Rikazdan beşte bir verilmesi gerektiği konusundaki görüş ayrılıklarına
daha önce temas edilmişti: Alimler çoğunluğuna göre, rikaz, gömülü olan
şeylerdir.
İbn Dakık el-Id şöyle demiştir: "Mutlak olarak her
halükarda veya çoğu şekillerde rikazdan beşte bir verilir" görüşünde olan
alimler hadise en uygun ve en yakın hükmü vermişlerdir." Şafii, hükmün
sadece altın ve gümüş için geçerli olduğu görüşündedir. Alimler çoğunluğuna
göre ise böyle değildir. İbnü'l-Münztr de bu görüşü tercih etmiştir.
Rikazdan alınan beşte bir payın verileceği yer konusunda ihtilaf
edilmiştir:
Malik, Ebu Hanife ve fakihler çoğunluğuna göre, fey gelirleri
gibi dağıtılır. Müzeni bu görüşü tercih etmiştir.
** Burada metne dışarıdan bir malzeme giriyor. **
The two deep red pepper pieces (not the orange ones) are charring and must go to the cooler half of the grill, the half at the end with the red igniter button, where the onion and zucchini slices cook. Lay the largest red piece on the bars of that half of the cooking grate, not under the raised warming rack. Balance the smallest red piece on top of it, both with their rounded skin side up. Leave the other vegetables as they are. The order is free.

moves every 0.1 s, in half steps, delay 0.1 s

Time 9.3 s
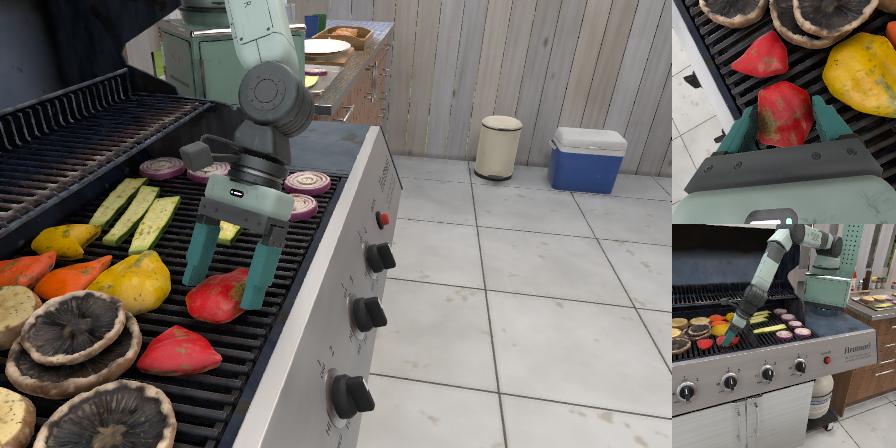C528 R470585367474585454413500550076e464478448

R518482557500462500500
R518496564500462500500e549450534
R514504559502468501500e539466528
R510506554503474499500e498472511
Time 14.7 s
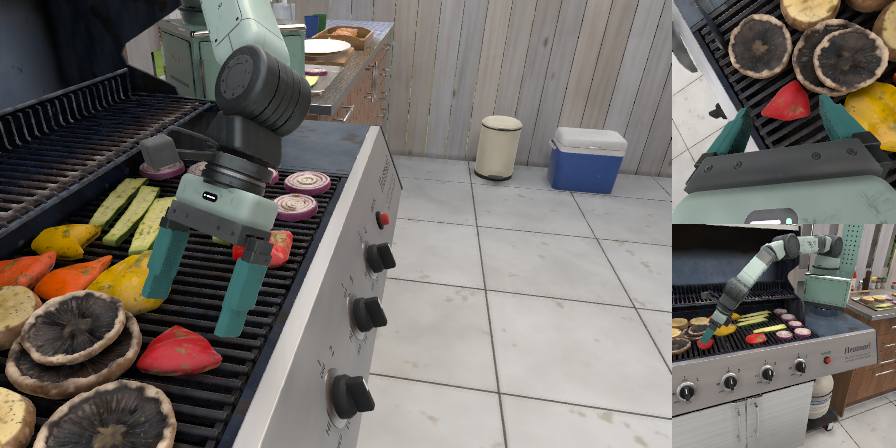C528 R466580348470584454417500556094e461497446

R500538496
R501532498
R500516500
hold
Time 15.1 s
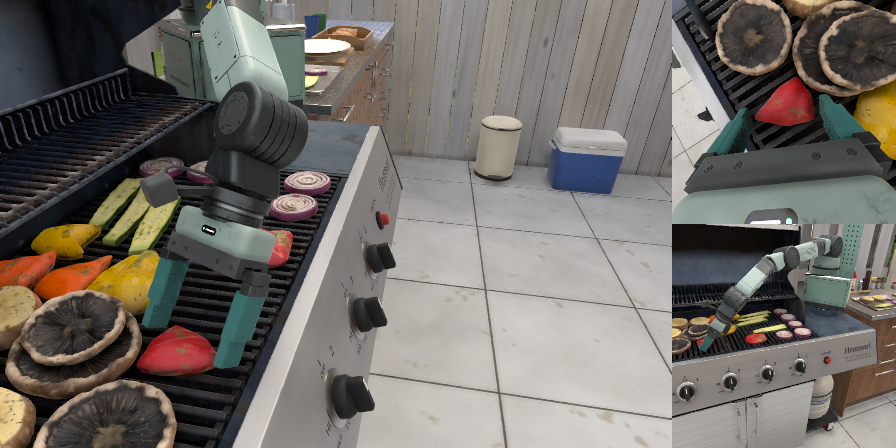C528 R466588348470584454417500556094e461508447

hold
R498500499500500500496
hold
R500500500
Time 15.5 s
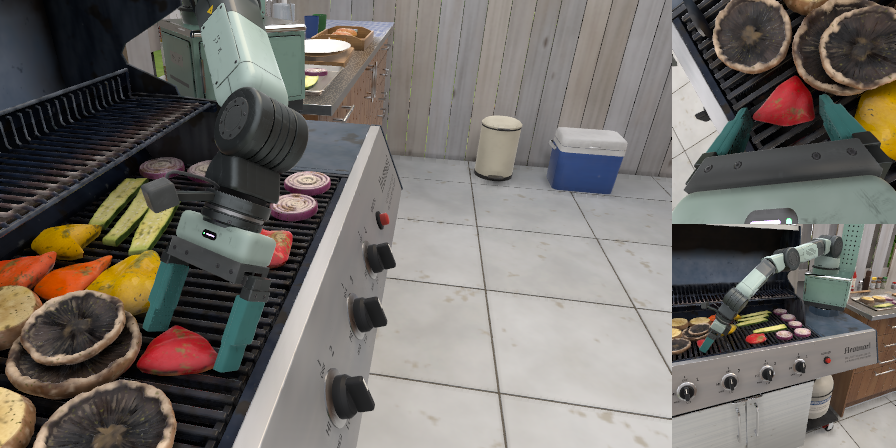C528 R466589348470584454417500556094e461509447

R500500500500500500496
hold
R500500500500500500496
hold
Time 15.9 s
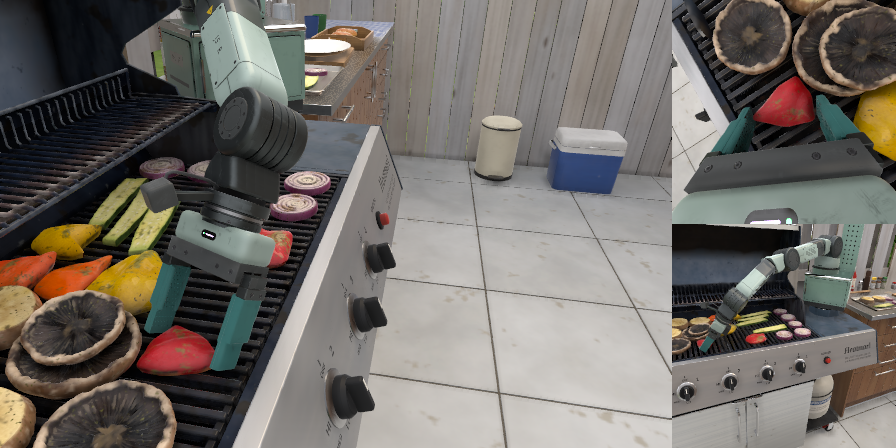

Sahih olan görüşüne göre Şafii, zekat verilebilecek kimselere
dağıtılması gerekir, demiştir. Ahmed'den, her iki görüş de nakledilmiştir. Bu
farklı anlayışa dayanarak, bir zimmı rikaz bulduğu zaman, alimlerin çoğunluğuna
göre beşte bir verilmesi gerekir. Şafii'ye göre ondan hiçbir şey alınmaz. Rikaz
için üzerinden bir yıl geçme şartı aranmayacağı konusunda alimler ittifak
etmiştir.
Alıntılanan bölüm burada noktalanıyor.